NOTES TO CONSOLIDATED FINANCIAL STATEMENTS
(Unaudited)
Note 1 — Interim Consolidated Financial Statements
Basis of Presentation
The accompanying unaudited interim consolidated financial statements have been prepared in accordance with generally accepted accounting principles in the United States of America (“GAAP”) for interim financial information and pursuant to the rules and regulations of the Securities and Exchange Commission (“SEC”) for reporting on Form 10-Q. Accordingly, certain information and footnote disclosures required for complete financial statements are not included herein.

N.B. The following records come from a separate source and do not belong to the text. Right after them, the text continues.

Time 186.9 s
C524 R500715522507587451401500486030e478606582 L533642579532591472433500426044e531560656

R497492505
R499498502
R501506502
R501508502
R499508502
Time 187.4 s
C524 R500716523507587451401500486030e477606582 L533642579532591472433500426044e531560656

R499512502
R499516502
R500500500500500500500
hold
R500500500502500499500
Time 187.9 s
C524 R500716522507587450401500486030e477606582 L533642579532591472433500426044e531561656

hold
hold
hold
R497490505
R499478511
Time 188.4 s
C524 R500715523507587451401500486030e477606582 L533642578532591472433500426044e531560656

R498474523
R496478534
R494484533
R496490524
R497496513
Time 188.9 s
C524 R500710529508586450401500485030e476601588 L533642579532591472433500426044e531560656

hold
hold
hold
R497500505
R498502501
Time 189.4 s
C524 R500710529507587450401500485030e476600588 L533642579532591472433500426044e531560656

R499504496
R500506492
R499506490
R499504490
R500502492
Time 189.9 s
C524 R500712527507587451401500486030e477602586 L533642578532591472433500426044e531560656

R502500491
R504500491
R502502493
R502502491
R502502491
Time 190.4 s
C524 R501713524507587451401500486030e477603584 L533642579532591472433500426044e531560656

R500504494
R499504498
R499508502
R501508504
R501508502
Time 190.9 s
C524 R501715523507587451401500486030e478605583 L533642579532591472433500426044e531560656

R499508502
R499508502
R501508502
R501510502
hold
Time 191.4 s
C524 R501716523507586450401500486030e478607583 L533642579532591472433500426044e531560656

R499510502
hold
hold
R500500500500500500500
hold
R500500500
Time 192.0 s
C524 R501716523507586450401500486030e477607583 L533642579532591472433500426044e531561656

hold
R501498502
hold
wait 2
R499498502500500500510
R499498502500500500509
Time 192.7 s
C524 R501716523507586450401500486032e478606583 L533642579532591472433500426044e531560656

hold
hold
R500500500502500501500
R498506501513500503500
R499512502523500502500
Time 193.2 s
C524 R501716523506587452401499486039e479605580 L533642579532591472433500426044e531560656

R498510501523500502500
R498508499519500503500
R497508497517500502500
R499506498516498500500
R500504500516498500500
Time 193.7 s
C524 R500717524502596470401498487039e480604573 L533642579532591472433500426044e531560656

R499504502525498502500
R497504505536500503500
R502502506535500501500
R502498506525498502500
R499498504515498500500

The year-end balance sheet data was derived from audited financial statements, but does not include all disclosures required by GAAP. It is recommended that these financial statements be read in conjunction with the consolidated financial statements and related notes that appear in the Forrester Research, Inc. (“Forrester”) Annual Report on Form 10-K for the year ended December 31, 2021. In the opinion of management, all adjustments (consisting of normal recurring adjustments) considered necessary for a fair statement of the financial position, results of operations, comprehensive income, and cash flows as of the dates and for the periods presented have been included. The results of operations for the three months ended March 31, 2022 may not be indicative of the results for the year ending December 31, 2022, or any other period.
Presentation of Restricted Cash
The following table summarizes the end-of-period cash and cash equivalents from the Company's Consolidated Balance Sheets and the total cash, cash equivalents and restricted cash as presented on the accompanying Consolidated Statements of Cash Flows (in thousands).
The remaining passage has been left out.